Nach Erdbeben in Indonesien: Tausende Tote befürchtet
Nach dem schweren Erdbeben an der Westküste Sumatras beginnt ein Wettlauf mit der Zeit, um Überlebende zu retten. Noch ist die betroffene Region kaum zugänglich.
BANGKOK taz | Für viele Indonesier an Sumatras Westküste ist es ein schreckliches Déjà-vu. Als am Mittwoch um 17.16 Uhr Ortszeit die Erde bebt, mögen sie geahnt haben, was auf sie zukommt. Die Ängste wurden Wirklichkeit: Häuser fielen in sich zusammen, Straßen rissen auf und Brücken stürzten ein, alle Telefonverbindungen wurden unterbrochen. Nichts ging mehr in Padang. Das Beben der Stärke 7,6 traf die 900.000-Einwohner-Stadt und ihre Umgebung schwer.
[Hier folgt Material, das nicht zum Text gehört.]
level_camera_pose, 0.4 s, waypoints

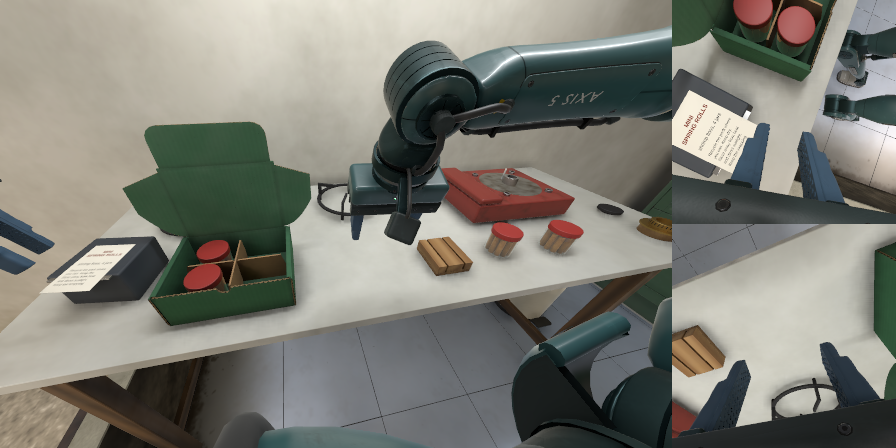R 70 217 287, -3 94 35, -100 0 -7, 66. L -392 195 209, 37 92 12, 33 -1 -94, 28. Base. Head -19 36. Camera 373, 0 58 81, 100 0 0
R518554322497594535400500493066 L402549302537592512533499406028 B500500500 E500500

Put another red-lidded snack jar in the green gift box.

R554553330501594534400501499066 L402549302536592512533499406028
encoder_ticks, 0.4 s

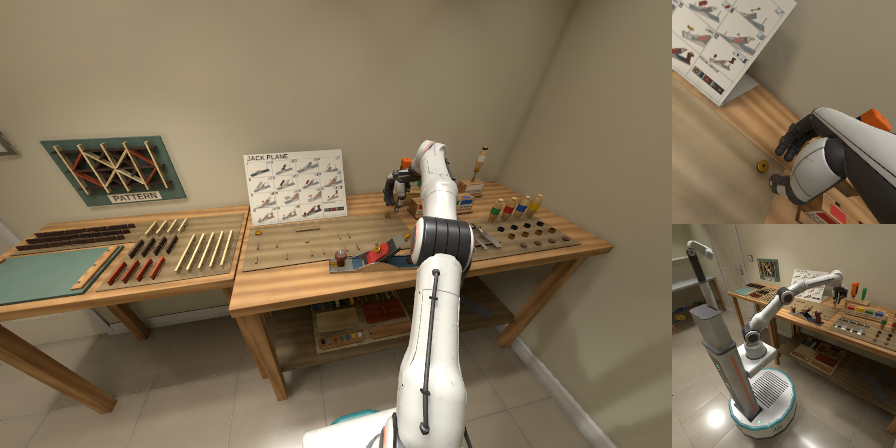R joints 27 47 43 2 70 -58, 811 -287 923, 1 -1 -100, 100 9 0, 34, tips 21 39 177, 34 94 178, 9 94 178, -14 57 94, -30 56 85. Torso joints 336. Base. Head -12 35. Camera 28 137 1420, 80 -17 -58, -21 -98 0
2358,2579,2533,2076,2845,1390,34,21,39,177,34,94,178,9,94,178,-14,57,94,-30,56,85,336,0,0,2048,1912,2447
Aus Angst vor neuen Erdstößen übernachteten viele Menschen im Freien. Andere versuchen, aus der Stadt zu gelangen - mit wenig Erfolg. Denn das Benzin ist knapp geworden. Die Lage vor Ort ist die Katastrophe nach der Katastrophe: Bis Donnerstagabend wurden mindestens 770 Tote geborgen. Viele Überlebende graben mit bloßen Händen nach den Verschütteten.
Die Behörden vermuten, dass sich allein in Padang noch mehrere tausend Menschen unter Trümmern befinden. Das indonesische "TV One" zeigt eine Frau, die vor einer zerstörten Schule steht und fleht: "Immer wieder sehe ich das Gesicht meiner Tochter vor mir. Ich hoffe, dass die Rettungskräfte ihr da heraushelfen können!"
Andernorts kämpfen in Notfall-Lazaretten Ärzte und Schwestern um das Leben ihrer Patienten. "Wir haben rund 60 Chirurgen hier, aber wir brauchen unbedingt mehr Personal", wird der Arzt Fendri Akhri im Jakarta Globe zitiert. Das Dr.-M.-Djamil-Krankenhaus ist beschädigt. Davor haben Helfer Zelte aufgebaut. "Und wir brauchen dringend Strom für die Operationen", sagt der Arzt noch. Fauzi Bahar, Padangs Bürgermeister, klagt im Radiosender "El Shinta": "Wir haben hier so viele Opfer, aber kein sauberes Wasser, keinen Strom und keine Möglichkeiten, zu kommunizieren."
Das immer wieder von Katastrophen gebeutelte Inselreich hat gelernt, auf Krisen rasch zu reagieren, wenn es die Umstände zulassen. "Wir müssen auf das Schlimmste gefasst sein", sagt ein sichtlich betroffener Präsident Susilo Bambang Yudhoyono am Donnerstag vor dem Flug nach Padang. "Wir werden alles tun, um den Opfern zu helfen."
Indonesien will den Erdbebenopfern umgerechnet 26 Millionen US-Dollar bereitstellen. Auch die EU und Deutschland haben Gelder zugesagt. Zwei Transportflieger mit Nahrung, Medikamenten und Zelten wurden schon ins Krisengebiet geschickt, zwei weitere sollen folgen. Auch Mitarbeiter zahlreicher Hilfsorganisationen sind unterwegs.
Manche arbeiten bereits seit dem verheerenden Tsunami von Ende 2004 in Indonesien und kennen die Provinz Aceh an der Nordwestspitze Sumatras wie auch die öfter von Beben heimgesuchte Westküste der Insel gut. Doch noch sind viele Straßen um Padang aufgrund von Erdrutschen unpassierbar. Erschwert wurden die Rettungsarbeiten am Donnerstagmorgen durch ein neues Beben der Stärke 7,0. Sein Epizentrum lag rund 240 Kilometer südlich von Padang. Auch dort sollen Häuser eingestürzt sein, über mögliche Opfer ist noch nichts bekannt.